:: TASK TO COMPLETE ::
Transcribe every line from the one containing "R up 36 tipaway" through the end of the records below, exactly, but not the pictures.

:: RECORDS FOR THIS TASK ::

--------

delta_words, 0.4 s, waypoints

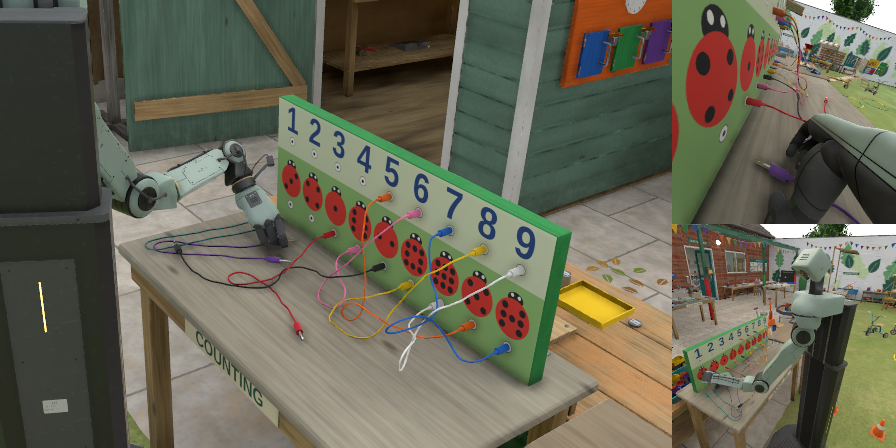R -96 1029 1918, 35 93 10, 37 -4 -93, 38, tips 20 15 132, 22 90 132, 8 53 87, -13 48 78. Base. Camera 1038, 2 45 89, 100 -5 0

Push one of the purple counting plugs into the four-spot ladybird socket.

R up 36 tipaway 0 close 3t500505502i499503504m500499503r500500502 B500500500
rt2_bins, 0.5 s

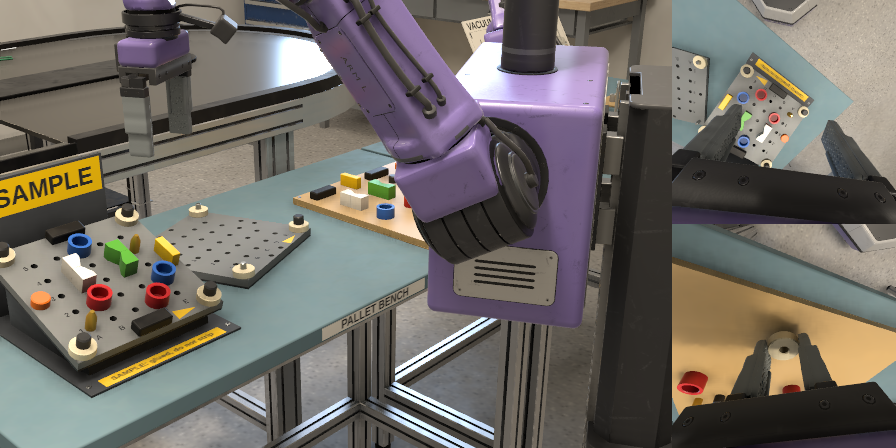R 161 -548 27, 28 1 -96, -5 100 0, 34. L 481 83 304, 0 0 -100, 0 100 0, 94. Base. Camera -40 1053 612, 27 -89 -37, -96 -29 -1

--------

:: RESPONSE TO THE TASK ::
R up 36 tipaway 0 close 3t500505502i499503504m500499503r500500502 B500500500
rt2_bins, 0.5 s

R 161 -548 27, 28 1 -96, -5 100 0, 34. L 481 83 304, 0 0 -100, 0 100 0, 94. Base. Camera -40 1053 612, 27 -89 -37, -96 -29 -1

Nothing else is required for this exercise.